WG call 3rd June: DFDL spec will change so that an escape block end does not have to be the last thing in the data (after trimming). It must always be present. A new erratum will be raised.

Regards
 
Steve Hanson
Architect,
IBM DFDL
Co-Chair,
OGF DFDL Working Group
IBM SWG, Hursley, UK

smh@uk.ibm.com
tel:+44-1962-815848




From:        Steve Hanson/UK/IBM
To:        dfdl-wg@ogf.org,
Date:        20/05/2014 17:50
Subject:        Re: [DFDL-WG] Action 259 - Consider allowing more flexible        escapeBlock        schemes



As discussed on the call, there is an import case that is not covered in the table, namely where quotes surround a delimiter but the opening quote is not at the start of the data. I imported the following text string into Excel:

        This is "," two separate fields

And indeed two columns were created, meaning the comma was treated as a delimiter and not escaped. This matches DFDL so good.

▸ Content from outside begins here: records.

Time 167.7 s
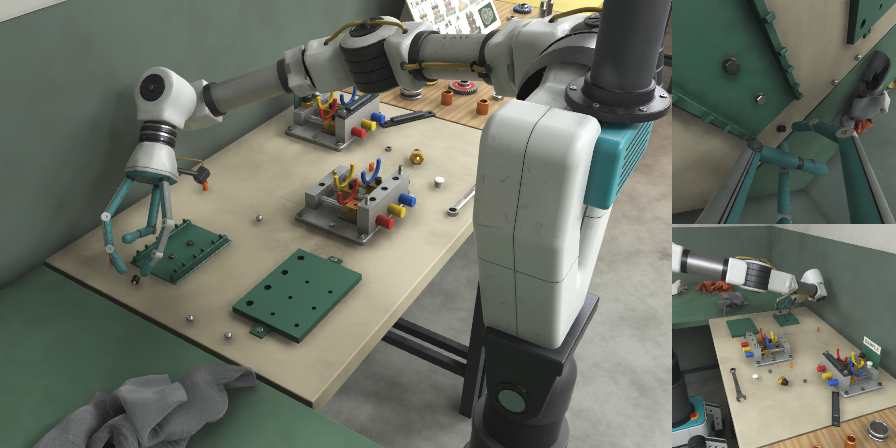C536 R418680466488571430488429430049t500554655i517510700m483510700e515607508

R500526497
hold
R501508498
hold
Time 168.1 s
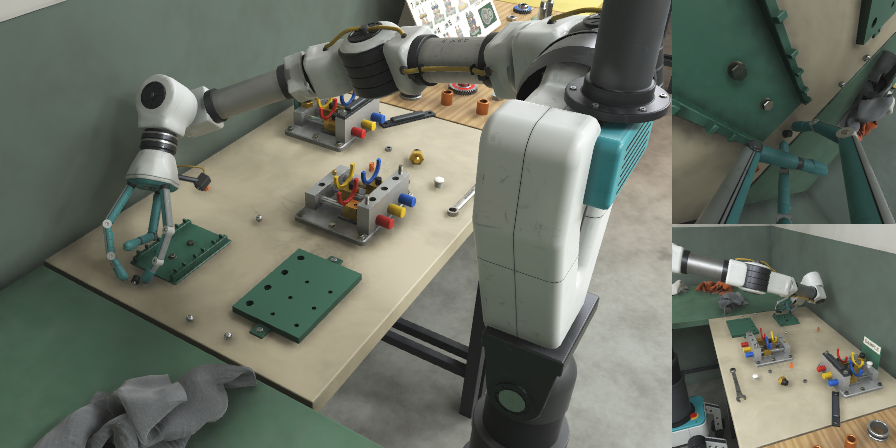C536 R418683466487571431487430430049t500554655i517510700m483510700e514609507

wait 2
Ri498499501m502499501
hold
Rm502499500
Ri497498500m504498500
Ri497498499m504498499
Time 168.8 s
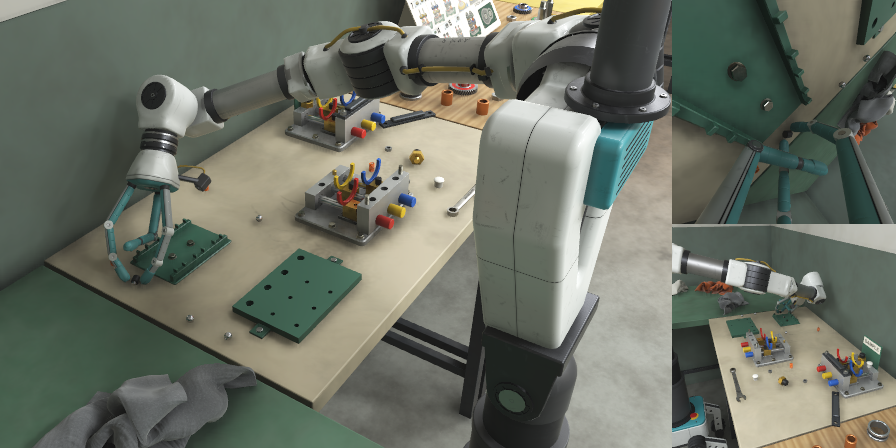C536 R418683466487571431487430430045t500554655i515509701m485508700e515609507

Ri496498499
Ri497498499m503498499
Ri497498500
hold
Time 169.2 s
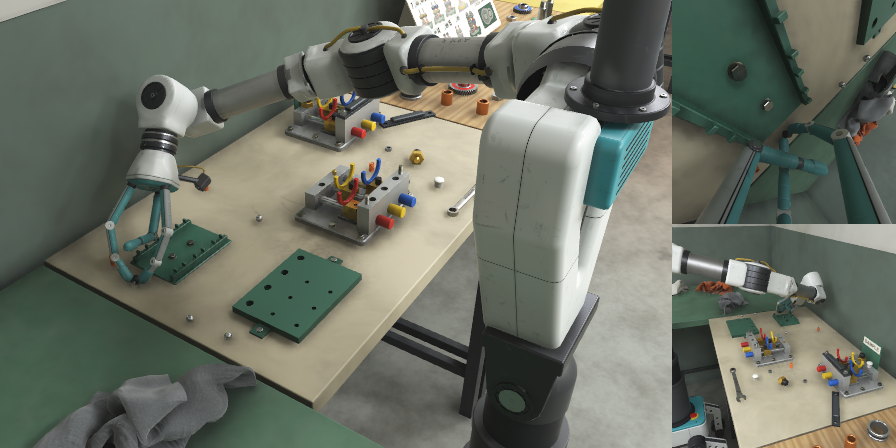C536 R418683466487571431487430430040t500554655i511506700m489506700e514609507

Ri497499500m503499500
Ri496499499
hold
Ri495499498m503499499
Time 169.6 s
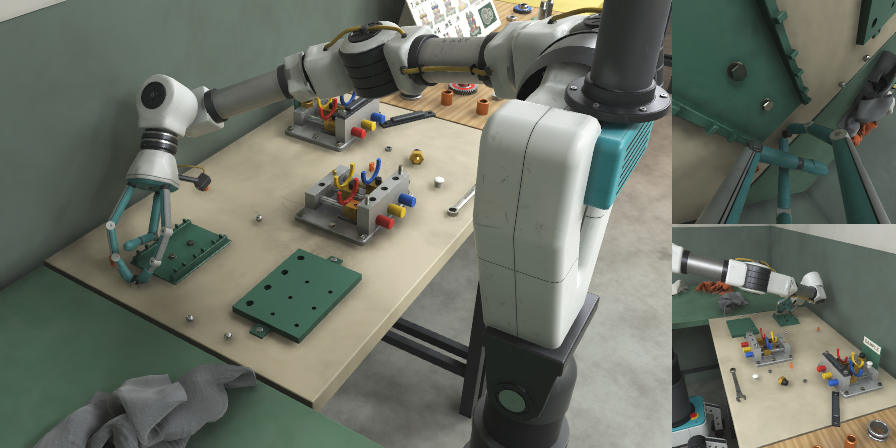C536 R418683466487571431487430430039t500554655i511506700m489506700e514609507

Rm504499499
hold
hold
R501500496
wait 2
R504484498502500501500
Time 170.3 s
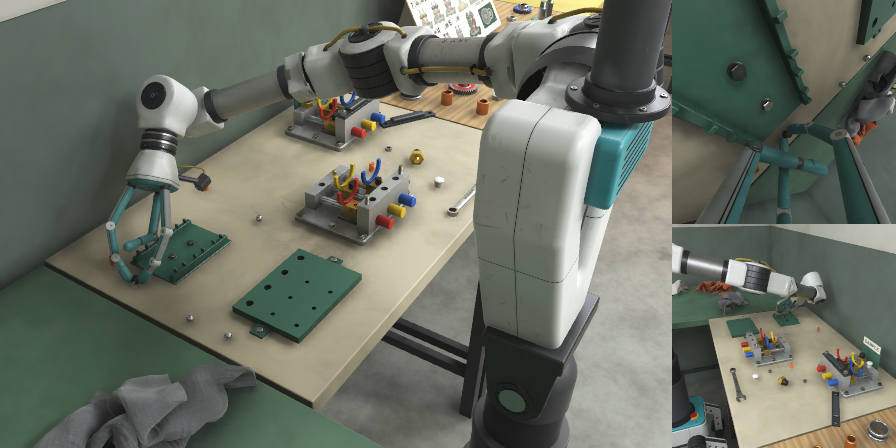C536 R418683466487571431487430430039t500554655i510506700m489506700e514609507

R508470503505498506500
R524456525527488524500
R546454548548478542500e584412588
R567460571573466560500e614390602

Interestingly, the first column was as expected...

        This is "

...but the second was not:

        two separate fields

Notice the leading quote was removed without error, meaning that the absence of the closing quote is permitted!

Regards
 
Steve Hanson
Architect,
IBM DFDL
Co-Chair,
OGF DFDL Working Group
IBM SWG, Hursley, UK

smh@uk.ibm.com
tel:+44-1962-815848





From:        Tim Kimber/UK/IBM@IBMGB
To:        dfdl-wg@ogf.org,
Date:        13/05/2014 15:37
Subject:        Re: [DFDL-WG] Action 259 - Consider allowing more flexible        escapeBlock        schemes
Sent by:        dfdl-wg-bounces@ogf.org




That looks fairly conclusive to me. DFDL should fall into line with established practice.

regards,

Tim Kimber,
IBM Integration Bus Development (Industry Packs)
Hursley, UK
Internet:  kimbert@uk.ibm.com
Tel. 01962-816742  
Internal tel. 37246742





From:        
Steve Hanson/UK/IBM@IBMGB
To:        
dfdl-wg@ogf.org,
Date:        
13/05/2014 11:50
Subject:        
[DFDL-WG] Action 259 - Consider allowing more flexible escapeBlock        schemes
Sent by:        
dfdl-wg-bounces@ogf.org




Action 259 was raised last call to decide what to do about the following, as minuted:


Steve has an example of an escape block where the escape block end is not at the end of the un-trimmed data. This gives a processing error. Another IBM product accepts this usage. Should DFDL allow this? Or should there be a new escapeKind that allows escapeBlockStart/End anywhere?


Tried importing these values from a CSV file into an Excel spreadsheet, a Symphony spreadsheet (ie, successor to 123), and also accessing them via ODBC using a Microsoft driver, to compare with IBM DFDL and IBM Cast Iron behaviour.
Test
Data IBM DFDL IBM Cast Iron MS Excel Lotus Symphony ODBC
1
This is normal This is normal This is normal This is normal This is normal This is normal
2
"This is OK" This is OK This is OK This is OK This is OK This is OK
3
"This| is expected" This| is expected This| is expected This| is expected This| is expected This| is expected
4
This too "is OK" This too "is OK" This too "is OK" This too "is OK" This too "is OK" This too
5
Even "this" is OK Even "this" is OK Even "this" is OK Even "this" is OK Even "this" is OK Even
6
"This" is NOT OK PARSE FAILED This is NOT OK This is NOT OK This is NOT OK This
7
"This"" is still OK" This" is still OK This" is still OK This" is still OK This" is still OK This" is still OK




The data under discussion is 6. It looks like DFDL is out of step with the behaviour of Excel / Symphony spreadsheets, and Cast Iron has adopted that behaviour too.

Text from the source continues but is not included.